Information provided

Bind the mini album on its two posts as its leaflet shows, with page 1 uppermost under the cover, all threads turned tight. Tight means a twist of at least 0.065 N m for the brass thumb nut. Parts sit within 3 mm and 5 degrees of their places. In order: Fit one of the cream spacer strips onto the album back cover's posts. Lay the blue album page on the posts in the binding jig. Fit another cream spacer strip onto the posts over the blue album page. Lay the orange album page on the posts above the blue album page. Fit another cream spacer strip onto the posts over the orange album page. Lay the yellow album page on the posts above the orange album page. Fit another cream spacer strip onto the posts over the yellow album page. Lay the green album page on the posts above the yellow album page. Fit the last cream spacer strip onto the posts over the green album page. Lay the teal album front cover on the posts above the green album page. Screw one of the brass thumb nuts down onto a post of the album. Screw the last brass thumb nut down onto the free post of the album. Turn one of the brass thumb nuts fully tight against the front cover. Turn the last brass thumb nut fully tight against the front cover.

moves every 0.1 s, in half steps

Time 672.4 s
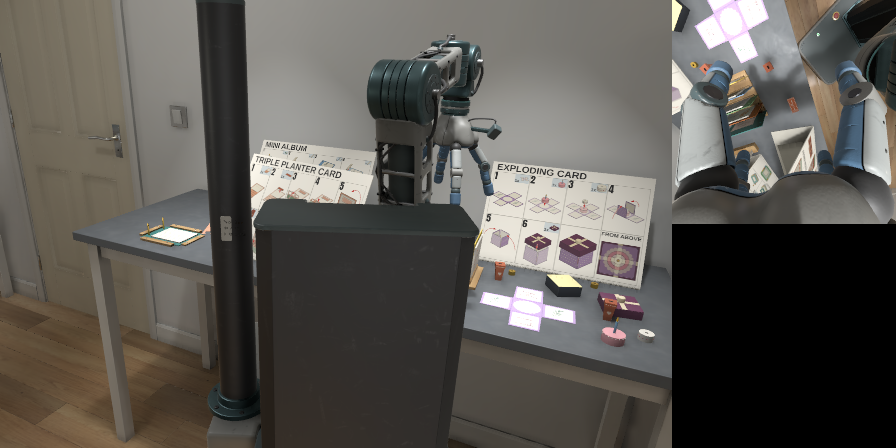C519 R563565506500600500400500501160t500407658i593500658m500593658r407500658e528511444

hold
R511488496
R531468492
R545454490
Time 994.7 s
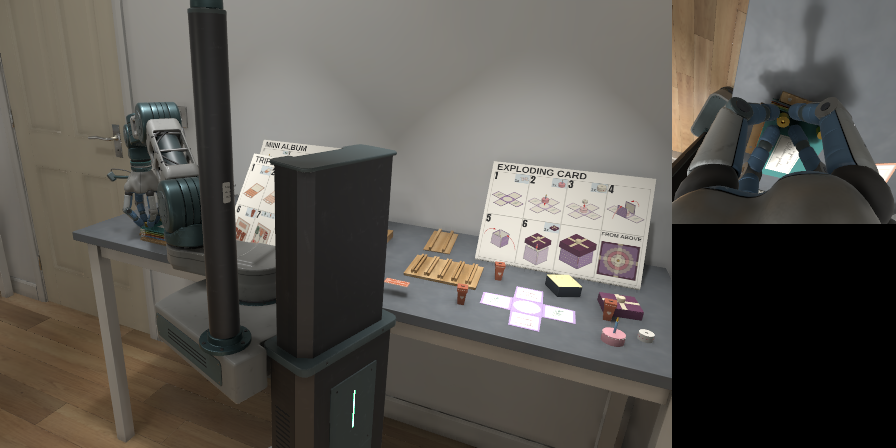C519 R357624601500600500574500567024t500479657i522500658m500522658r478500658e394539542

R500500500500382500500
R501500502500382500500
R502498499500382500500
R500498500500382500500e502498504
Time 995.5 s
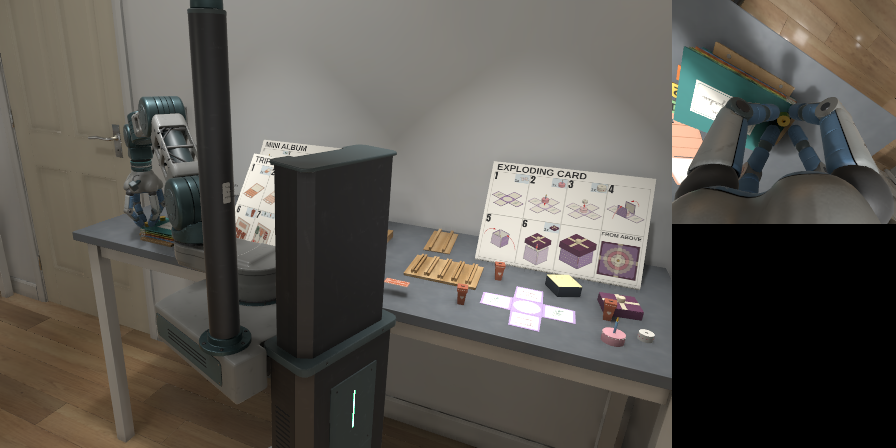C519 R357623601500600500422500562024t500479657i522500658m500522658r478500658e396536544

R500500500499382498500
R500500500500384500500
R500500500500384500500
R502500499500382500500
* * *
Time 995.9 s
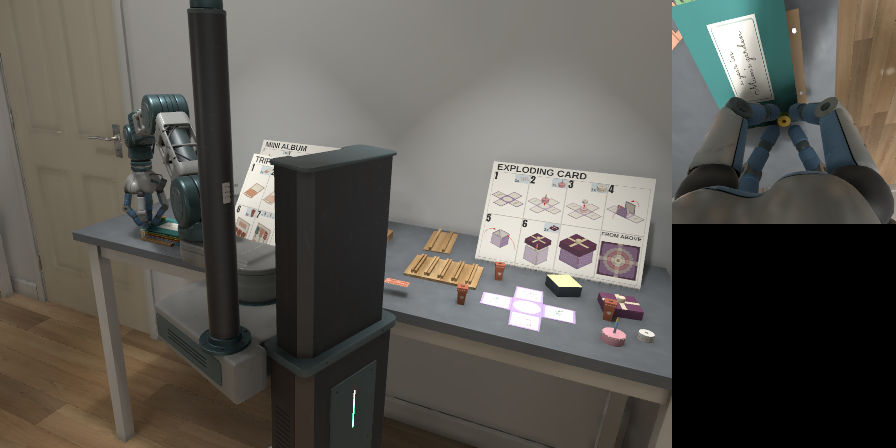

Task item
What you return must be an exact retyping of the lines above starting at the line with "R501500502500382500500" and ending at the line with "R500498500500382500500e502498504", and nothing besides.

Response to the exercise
R501500502500382500500
R502498499500382500500
R500498500500382500500e502498504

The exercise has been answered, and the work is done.